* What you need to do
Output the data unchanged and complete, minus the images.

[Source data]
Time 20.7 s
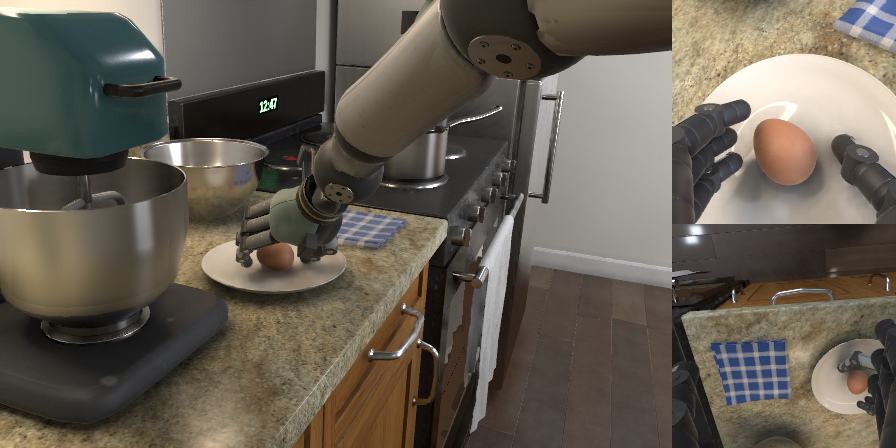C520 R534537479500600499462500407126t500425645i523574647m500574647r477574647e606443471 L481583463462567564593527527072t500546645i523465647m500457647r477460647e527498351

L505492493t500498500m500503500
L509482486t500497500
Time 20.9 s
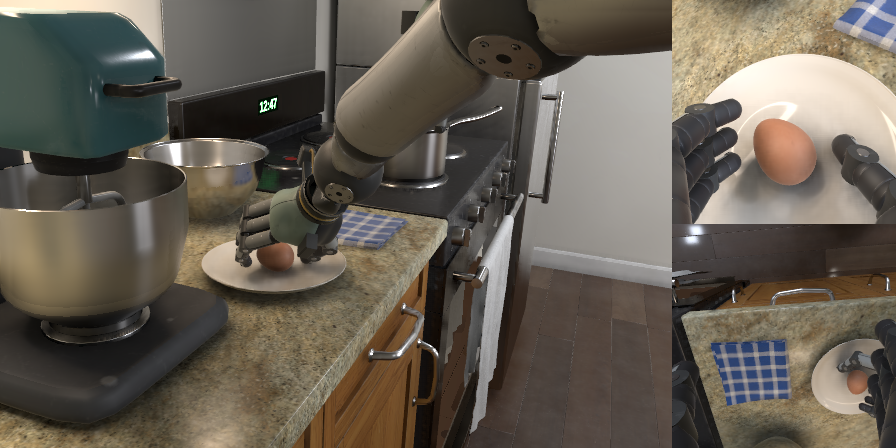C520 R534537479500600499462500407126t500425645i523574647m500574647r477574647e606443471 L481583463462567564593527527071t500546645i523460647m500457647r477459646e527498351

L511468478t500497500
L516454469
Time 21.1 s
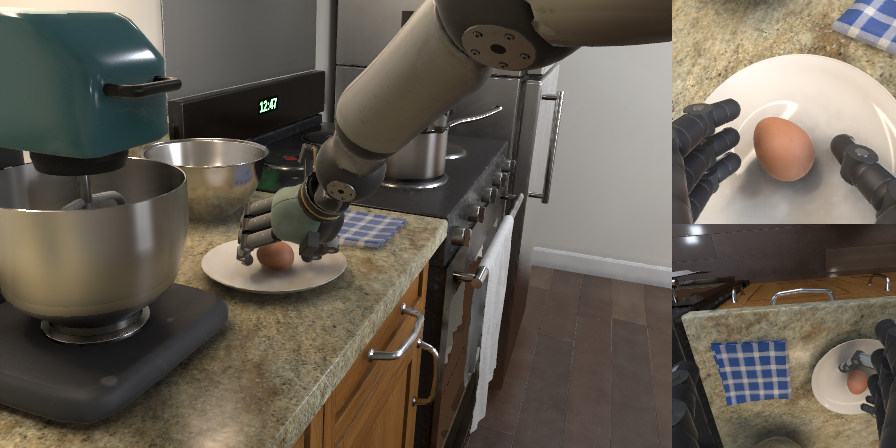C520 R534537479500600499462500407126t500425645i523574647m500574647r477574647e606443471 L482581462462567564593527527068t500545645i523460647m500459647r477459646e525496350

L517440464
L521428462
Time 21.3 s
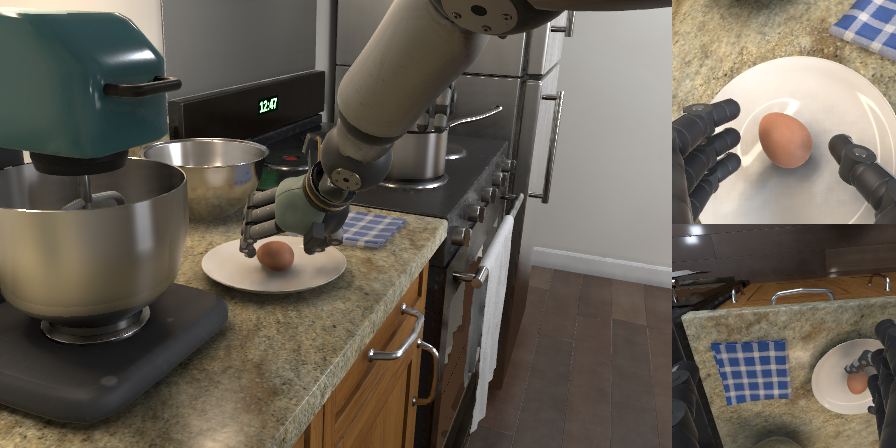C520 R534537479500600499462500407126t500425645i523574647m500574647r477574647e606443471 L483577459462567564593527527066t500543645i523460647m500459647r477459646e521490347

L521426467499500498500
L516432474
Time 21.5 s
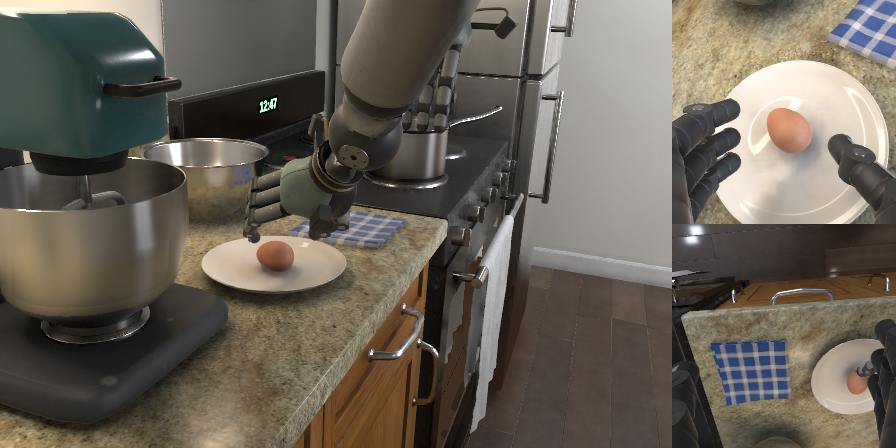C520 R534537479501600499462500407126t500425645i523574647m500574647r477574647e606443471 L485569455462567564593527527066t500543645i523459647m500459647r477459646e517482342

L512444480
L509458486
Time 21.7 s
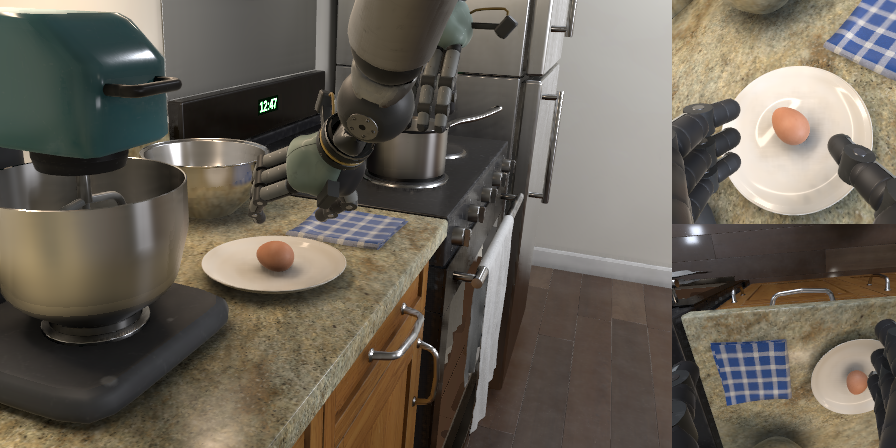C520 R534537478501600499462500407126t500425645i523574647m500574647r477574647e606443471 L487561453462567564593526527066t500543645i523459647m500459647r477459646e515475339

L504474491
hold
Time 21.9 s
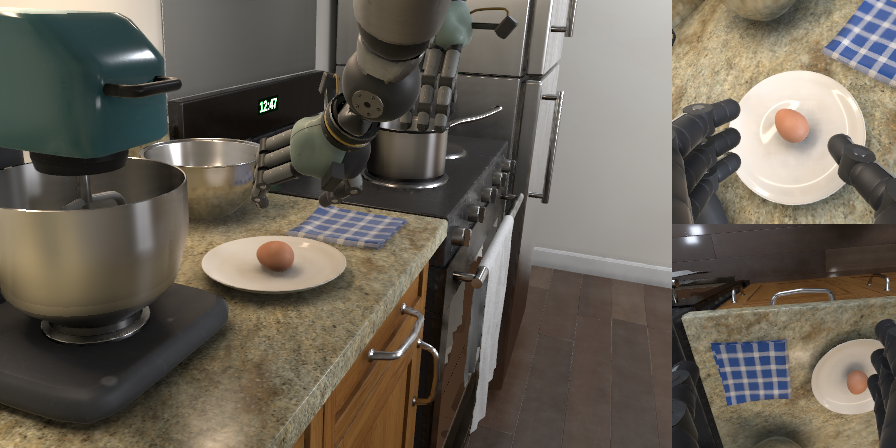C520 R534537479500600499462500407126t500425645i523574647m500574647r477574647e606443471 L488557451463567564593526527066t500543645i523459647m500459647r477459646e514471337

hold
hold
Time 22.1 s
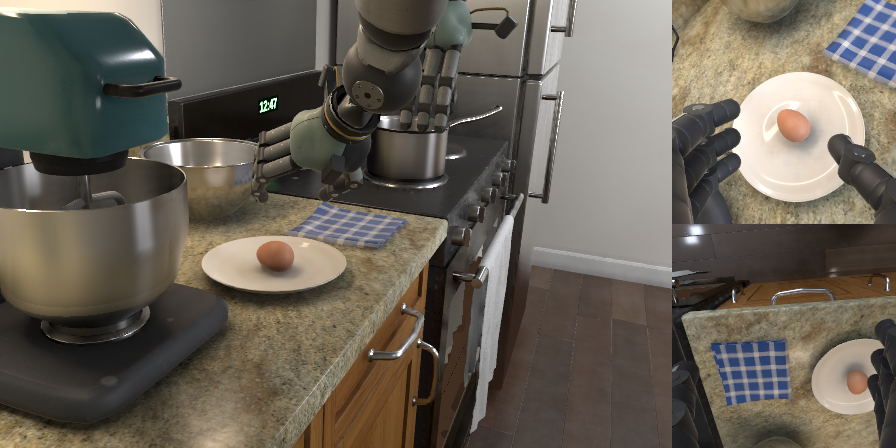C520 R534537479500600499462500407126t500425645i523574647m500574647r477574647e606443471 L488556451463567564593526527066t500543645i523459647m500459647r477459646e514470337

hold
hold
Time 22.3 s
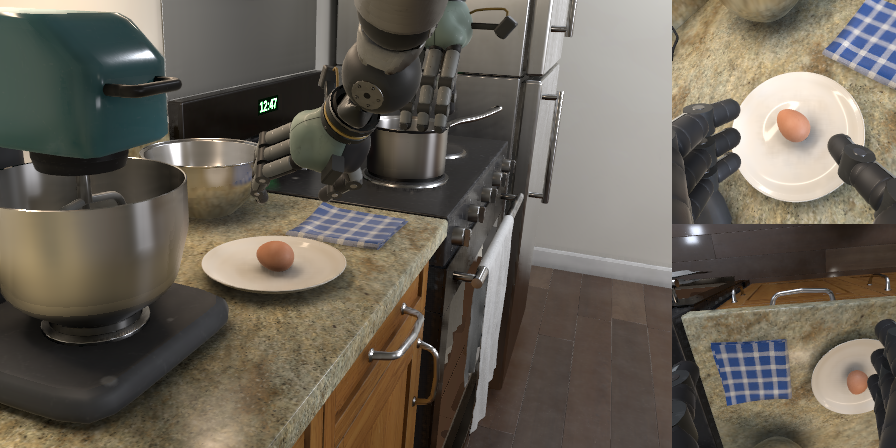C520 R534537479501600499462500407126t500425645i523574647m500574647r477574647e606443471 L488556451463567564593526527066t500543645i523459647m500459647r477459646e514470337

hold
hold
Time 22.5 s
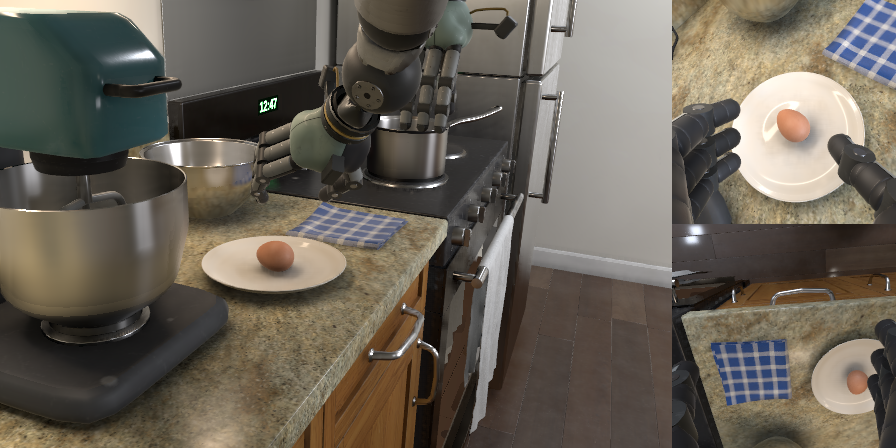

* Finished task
Time 20.7 s
C520 R534537479500600499462500407126t500425645i523574647m500574647r477574647e606443471 L481583463462567564593527527072t500546645i523465647m500457647r477460647e527498351

L505492493t500498500m500503500
L509482486t500497500
Time 20.9 s
C520 R534537479500600499462500407126t500425645i523574647m500574647r477574647e606443471 L481583463462567564593527527071t500546645i523460647m500457647r477459646e527498351

L511468478t500497500
L516454469
Time 21.1 s
C520 R534537479500600499462500407126t500425645i523574647m500574647r477574647e606443471 L482581462462567564593527527068t500545645i523460647m500459647r477459646e525496350

L517440464
L521428462
Time 21.3 s
C520 R534537479500600499462500407126t500425645i523574647m500574647r477574647e606443471 L483577459462567564593527527066t500543645i523460647m500459647r477459646e521490347

L521426467499500498500
L516432474
Time 21.5 s
C520 R534537479501600499462500407126t500425645i523574647m500574647r477574647e606443471 L485569455462567564593527527066t500543645i523459647m500459647r477459646e517482342

L512444480
L509458486
Time 21.7 s
C520 R534537478501600499462500407126t500425645i523574647m500574647r477574647e606443471 L487561453462567564593526527066t500543645i523459647m500459647r477459646e515475339

L504474491
hold
Time 21.9 s
C520 R534537479500600499462500407126t500425645i523574647m500574647r477574647e606443471 L488557451463567564593526527066t500543645i523459647m500459647r477459646e514471337

hold
hold
Time 22.1 s
C520 R534537479500600499462500407126t500425645i523574647m500574647r477574647e606443471 L488556451463567564593526527066t500543645i523459647m500459647r477459646e514470337

hold
hold
Time 22.3 s
C520 R534537479501600499462500407126t500425645i523574647m500574647r477574647e606443471 L488556451463567564593526527066t500543645i523459647m500459647r477459646e514470337

hold
hold
Time 22.5 s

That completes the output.